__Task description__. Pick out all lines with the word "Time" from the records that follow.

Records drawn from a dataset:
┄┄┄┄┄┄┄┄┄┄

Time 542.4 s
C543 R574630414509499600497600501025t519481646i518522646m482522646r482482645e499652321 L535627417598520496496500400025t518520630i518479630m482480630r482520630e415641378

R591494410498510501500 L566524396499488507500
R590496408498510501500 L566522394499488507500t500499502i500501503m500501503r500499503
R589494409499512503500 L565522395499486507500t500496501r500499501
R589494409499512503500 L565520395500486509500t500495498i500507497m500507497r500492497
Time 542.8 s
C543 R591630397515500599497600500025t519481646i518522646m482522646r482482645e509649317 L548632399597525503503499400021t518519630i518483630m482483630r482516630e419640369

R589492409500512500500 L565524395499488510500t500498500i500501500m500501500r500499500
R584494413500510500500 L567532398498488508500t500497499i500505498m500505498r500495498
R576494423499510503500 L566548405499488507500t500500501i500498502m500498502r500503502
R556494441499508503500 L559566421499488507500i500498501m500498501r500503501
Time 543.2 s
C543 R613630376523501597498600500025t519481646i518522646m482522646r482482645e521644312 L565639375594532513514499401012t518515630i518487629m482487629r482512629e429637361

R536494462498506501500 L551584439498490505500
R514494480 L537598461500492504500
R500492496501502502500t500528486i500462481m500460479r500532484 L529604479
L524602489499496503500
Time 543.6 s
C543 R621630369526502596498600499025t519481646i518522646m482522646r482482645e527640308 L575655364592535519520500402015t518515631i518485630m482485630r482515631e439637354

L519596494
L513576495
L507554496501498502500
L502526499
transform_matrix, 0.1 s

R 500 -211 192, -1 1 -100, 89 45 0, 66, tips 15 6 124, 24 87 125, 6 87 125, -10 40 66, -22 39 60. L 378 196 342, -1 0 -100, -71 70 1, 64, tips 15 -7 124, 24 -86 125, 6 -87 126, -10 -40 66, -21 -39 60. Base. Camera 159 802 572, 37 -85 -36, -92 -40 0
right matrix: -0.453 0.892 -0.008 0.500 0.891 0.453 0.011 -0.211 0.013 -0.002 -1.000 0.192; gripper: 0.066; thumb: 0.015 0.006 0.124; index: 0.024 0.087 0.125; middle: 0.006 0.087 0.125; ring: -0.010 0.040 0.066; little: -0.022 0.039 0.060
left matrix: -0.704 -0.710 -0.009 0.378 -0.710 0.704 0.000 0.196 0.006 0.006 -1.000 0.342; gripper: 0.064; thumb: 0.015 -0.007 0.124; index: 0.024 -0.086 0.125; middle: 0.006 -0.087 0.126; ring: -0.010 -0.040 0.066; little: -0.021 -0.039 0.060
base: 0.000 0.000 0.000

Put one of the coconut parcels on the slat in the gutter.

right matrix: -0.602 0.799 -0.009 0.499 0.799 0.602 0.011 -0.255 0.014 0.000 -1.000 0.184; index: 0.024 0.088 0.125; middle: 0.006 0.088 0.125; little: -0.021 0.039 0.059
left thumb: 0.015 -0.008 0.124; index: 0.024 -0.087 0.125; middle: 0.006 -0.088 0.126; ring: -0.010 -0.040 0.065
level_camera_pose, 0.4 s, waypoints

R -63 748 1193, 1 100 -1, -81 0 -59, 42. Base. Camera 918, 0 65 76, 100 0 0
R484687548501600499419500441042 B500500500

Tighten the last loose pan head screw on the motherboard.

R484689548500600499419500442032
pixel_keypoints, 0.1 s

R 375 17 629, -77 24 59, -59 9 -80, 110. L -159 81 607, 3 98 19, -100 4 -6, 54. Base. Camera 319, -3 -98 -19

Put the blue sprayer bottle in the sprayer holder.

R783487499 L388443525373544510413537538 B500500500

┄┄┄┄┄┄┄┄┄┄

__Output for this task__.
Time 542.4 s
Time 542.8 s
Time 543.2 s
Time 543.6 s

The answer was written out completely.